The chuck is a four jaw item and is very tight on the grease nipple, in fact it's quite a tug to get off.
I fitted the cassette tube of grease easily as per the instructions. To bleed it? It didn't seem necessary at all.

The instructions tell you to pull the plunger back and lock it, then fill the grease gun and to fit the gun end but unscrew it a few turns. push the rod into the gun and pump the handle until grease comes out. Then screw the gun end tight.

That's all, and it works brilliantly and I'm very pleased with my purchase so it's highly recommended.



Comparisons to my old grease gun:

Old, three jaw chuck that is very worn indeed.
New, four jaw and very tight and seals perfectly.

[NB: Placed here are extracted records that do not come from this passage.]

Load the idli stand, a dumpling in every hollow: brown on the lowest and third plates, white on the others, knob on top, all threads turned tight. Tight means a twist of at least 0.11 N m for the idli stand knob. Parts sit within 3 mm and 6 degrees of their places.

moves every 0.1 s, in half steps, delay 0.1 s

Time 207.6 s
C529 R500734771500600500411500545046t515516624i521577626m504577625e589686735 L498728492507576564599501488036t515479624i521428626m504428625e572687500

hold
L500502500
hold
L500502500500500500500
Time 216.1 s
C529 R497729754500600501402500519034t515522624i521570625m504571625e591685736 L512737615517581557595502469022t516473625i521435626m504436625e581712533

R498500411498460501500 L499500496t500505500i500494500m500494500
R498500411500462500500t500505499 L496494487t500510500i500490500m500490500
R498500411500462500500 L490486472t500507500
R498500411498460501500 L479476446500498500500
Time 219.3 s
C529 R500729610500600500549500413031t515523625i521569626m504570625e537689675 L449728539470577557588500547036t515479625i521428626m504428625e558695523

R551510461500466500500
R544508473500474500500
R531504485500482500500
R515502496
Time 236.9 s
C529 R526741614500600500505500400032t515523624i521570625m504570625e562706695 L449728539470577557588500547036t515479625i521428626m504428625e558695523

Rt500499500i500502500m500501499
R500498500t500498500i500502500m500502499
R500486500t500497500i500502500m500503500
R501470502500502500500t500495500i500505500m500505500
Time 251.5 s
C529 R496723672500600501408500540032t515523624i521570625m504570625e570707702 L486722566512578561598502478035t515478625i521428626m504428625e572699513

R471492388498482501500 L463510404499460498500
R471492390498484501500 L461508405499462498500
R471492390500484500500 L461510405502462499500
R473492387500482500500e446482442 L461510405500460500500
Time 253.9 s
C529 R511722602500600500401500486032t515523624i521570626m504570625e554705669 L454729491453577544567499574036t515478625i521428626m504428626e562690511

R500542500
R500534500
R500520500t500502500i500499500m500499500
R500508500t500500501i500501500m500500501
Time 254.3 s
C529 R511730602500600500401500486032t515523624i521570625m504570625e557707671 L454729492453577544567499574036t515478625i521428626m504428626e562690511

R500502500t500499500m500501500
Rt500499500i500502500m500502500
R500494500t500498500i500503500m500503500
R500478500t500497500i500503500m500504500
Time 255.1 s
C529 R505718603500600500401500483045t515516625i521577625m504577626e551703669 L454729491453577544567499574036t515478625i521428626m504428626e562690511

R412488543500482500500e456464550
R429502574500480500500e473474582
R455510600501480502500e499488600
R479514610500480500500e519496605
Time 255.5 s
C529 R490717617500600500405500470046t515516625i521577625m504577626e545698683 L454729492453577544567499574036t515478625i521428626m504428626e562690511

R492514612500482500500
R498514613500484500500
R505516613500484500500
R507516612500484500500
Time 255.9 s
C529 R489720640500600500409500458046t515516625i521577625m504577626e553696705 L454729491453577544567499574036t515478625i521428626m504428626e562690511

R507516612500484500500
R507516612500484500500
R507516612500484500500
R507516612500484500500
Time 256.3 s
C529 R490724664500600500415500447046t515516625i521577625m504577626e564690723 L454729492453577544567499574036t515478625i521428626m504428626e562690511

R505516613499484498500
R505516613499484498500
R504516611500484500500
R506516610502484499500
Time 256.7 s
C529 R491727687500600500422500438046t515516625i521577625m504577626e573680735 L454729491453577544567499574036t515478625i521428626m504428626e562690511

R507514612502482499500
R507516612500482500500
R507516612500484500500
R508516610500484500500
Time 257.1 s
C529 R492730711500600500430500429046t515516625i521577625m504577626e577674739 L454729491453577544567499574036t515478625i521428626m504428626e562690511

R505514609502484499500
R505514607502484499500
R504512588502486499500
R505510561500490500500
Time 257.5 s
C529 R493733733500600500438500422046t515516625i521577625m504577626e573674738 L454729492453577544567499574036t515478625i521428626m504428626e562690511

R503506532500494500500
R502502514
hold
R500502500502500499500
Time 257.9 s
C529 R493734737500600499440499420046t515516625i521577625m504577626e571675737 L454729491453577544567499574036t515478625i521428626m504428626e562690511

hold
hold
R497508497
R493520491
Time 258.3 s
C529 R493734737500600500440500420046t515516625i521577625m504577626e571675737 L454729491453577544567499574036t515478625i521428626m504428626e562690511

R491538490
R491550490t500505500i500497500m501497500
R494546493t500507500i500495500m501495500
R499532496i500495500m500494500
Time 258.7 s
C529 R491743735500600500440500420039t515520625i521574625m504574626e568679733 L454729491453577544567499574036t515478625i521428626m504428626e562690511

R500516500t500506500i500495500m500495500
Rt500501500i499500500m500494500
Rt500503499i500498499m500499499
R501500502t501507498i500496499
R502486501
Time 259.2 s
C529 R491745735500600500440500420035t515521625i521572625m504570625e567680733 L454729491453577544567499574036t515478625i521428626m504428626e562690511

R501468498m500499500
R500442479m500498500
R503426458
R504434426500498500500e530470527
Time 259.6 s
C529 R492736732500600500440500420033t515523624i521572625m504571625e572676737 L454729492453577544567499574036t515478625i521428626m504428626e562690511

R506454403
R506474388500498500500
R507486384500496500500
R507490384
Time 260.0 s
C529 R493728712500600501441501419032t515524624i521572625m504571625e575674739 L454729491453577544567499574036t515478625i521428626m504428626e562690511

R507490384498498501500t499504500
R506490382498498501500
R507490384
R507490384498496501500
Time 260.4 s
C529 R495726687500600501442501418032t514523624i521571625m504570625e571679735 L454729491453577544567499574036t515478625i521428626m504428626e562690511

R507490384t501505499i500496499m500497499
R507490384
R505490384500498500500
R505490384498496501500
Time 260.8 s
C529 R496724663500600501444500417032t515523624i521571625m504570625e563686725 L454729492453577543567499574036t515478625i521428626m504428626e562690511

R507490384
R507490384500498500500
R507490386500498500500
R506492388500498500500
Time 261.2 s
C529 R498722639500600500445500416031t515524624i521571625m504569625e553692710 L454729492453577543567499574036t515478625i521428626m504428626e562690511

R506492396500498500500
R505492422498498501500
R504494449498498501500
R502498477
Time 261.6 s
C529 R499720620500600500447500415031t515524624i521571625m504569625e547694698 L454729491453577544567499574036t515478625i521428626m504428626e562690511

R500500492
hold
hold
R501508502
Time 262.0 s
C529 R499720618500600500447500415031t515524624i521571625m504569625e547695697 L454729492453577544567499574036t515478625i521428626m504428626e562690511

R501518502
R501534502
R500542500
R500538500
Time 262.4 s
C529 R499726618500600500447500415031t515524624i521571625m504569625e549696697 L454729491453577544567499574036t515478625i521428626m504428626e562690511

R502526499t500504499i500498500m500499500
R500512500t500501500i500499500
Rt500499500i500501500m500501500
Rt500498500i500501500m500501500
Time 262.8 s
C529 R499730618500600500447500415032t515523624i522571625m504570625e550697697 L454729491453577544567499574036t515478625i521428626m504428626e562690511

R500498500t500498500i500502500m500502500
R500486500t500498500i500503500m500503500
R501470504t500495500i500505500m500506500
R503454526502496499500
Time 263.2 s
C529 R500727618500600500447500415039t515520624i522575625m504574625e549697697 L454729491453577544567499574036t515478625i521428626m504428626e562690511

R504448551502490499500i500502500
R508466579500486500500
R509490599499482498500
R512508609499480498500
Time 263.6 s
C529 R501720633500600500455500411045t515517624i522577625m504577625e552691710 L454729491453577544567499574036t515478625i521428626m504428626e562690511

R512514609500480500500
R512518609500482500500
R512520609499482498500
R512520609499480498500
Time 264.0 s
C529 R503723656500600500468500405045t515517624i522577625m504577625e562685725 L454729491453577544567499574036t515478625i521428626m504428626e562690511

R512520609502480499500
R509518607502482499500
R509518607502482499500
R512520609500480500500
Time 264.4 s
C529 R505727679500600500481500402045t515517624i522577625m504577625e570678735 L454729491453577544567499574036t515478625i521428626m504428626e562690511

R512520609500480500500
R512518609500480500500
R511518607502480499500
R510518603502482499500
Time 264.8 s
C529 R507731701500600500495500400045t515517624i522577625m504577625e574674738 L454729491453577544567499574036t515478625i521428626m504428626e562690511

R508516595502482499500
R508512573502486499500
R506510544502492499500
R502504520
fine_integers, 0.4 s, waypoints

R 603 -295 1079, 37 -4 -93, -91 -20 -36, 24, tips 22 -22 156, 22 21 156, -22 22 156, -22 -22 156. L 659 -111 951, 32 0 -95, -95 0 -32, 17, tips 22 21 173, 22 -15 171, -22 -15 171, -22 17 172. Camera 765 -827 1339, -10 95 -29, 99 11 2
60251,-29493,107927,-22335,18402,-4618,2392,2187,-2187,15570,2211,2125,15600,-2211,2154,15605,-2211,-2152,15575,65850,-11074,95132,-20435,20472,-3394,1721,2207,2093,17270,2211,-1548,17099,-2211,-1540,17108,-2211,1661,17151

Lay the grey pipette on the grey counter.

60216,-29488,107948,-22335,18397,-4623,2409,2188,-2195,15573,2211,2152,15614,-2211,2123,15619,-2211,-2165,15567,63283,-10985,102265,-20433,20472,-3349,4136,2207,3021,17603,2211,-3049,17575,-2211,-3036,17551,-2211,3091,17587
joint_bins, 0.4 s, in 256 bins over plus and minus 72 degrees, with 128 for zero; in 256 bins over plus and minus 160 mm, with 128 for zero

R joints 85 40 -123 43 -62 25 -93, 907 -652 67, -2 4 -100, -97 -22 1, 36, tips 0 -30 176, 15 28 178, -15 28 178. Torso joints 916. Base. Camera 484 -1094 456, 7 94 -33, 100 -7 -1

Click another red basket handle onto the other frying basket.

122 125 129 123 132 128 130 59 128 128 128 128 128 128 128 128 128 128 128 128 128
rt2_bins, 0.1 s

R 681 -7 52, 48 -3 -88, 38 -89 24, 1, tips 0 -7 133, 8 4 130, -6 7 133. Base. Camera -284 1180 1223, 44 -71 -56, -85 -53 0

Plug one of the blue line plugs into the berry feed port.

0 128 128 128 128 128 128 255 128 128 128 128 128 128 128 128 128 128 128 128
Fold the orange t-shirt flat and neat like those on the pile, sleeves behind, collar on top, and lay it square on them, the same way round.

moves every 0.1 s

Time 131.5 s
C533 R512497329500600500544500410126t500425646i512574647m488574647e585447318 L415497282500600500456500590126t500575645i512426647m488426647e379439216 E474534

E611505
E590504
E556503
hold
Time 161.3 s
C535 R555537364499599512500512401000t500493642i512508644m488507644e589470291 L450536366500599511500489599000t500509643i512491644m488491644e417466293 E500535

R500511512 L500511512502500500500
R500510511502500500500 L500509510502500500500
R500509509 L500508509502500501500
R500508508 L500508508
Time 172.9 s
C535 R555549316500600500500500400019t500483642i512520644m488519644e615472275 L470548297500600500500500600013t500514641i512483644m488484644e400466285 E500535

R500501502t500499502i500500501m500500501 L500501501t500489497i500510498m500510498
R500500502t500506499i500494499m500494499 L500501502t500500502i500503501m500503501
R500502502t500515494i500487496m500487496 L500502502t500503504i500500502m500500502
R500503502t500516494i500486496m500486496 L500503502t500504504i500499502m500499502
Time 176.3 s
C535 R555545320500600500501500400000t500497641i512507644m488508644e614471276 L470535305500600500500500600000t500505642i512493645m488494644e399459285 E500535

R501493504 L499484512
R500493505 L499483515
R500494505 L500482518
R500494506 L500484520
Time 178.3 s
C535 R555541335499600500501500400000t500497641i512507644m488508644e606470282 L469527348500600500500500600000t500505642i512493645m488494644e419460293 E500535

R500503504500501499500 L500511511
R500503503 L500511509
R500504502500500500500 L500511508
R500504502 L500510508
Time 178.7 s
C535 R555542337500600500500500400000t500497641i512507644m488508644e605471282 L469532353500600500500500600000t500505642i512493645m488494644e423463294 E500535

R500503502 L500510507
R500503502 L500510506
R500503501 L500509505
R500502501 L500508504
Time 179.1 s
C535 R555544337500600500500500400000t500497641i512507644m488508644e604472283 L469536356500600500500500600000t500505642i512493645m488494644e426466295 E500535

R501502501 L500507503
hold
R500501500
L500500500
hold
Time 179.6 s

Old, the plunger piston seal is worn and probably leaks or doesn't give enough pressure.
New, the plunger piston is tight and gives a very good seal.

Old, the plunger spring is weak.
New, the plunger spring takes some pulling!

................. and the new grease gun is much bigger.

I'll be chucking metal bits of the old gun in the recycling bin.